Sorry for the downtime, looks like we got DDosd
We were down between around 7PM and 8PM PT today. Sorry about that.
It’s hard to tell whether we got DDosd or someone just wanted to crawl us extremely aggressively, but we’ve had at least a few hundred IP addresses and random user agents request a lot of quite absurd pages, in a way that was clearly designed to avoid bot-detection and block methods.
I wish we were more robust to this kind of thing, and I’ll be monitoring things tonight to prevent it from happening again, but it would be a whole project to make us fully robust to attacks of this kind. I hope it was a one-off occurence, but also, I think we can figure out how to make it so we are robust to repeated DDos attacks, if that is the world we live in, though I do think it would mean strapping in for a few days of spotty reliability while we figure out how to do that.
Sorry again, and boo for the people doing this. It’s one of the reasons why running a site like LessWrong is harder than it should be.
another weird bug is if i click the link i was just sent in my email, it brings me to a 403 Forbidden page (even though the URLs of this functional page and that 403 page look identical)
Should now be fixed. We’ve blocked traffic to basically all pages and been restoring them incrementally to make sure we don’t go down again immediately. I just lifted the last of those blocks.
works!
I recommend Cloudflare.
Yeah, we considered setting up a Cloudflare proxy for a while, but at least for logged-in users, LW is actually a really quite dynamic and personalized website, and not a great fit for it (I do think it would be nice to have a logged-out version of pages available on a Cloudflare proxy somehow).
I was referring to their (free) DDoS protection service, rather than their CDN services (also free). In addition to their automated system, you can manually enable an “under-attack” mode that aggressively captchas requests.
Setup is simply pointing DNS name-servers at Cloudflare. Caching HTML pages for logged out (i.e. cookie-less) users is a trivial config (“cache-everything”).

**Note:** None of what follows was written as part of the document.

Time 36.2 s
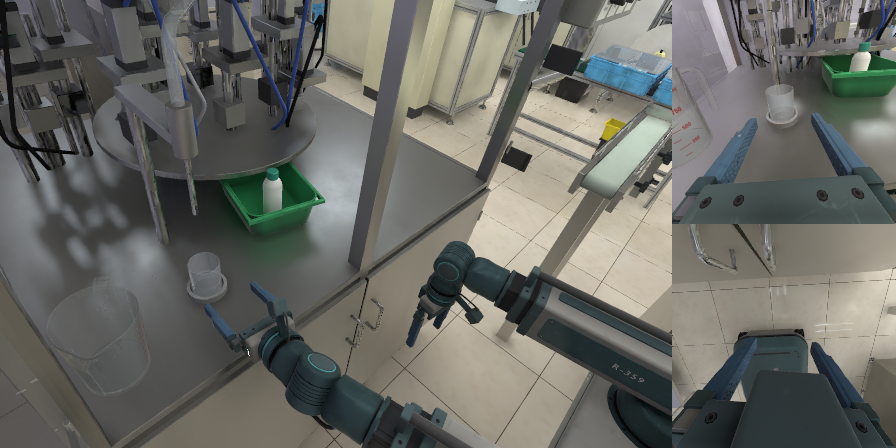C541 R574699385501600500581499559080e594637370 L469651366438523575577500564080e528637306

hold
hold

Oh, interesting. I had not properly realized you could unbundle these. I am hesitant to add a hop to each request, but I do sure expect Cloudflare to be fast. I’ll look into it, and thanks for the recommendation.
It’s a solution! However it comes with its own downsides. For instance, Codeforces users ranted on Cloudflare usage for a while, with following things (mapped to LessWrong) highlighted:
The purpose of an API is defeated: even the API endpoints on the same domain are restricted, which prevents users from requesting posts via GraphQL. In particular, ReviewBot will be down (or be hosted in LW internal infrastructure).
In China, Cloudflare is a big speed bump.
Cloudflare-protected sites are reported to randomly lag a lot.
> I had been assuming that this is a server problem, but from talking to some people it seems like this is an issue with differential treatment of who is accessing CF.
Lack of interaction smoothness might be really noticeable for new users, comparing to current state.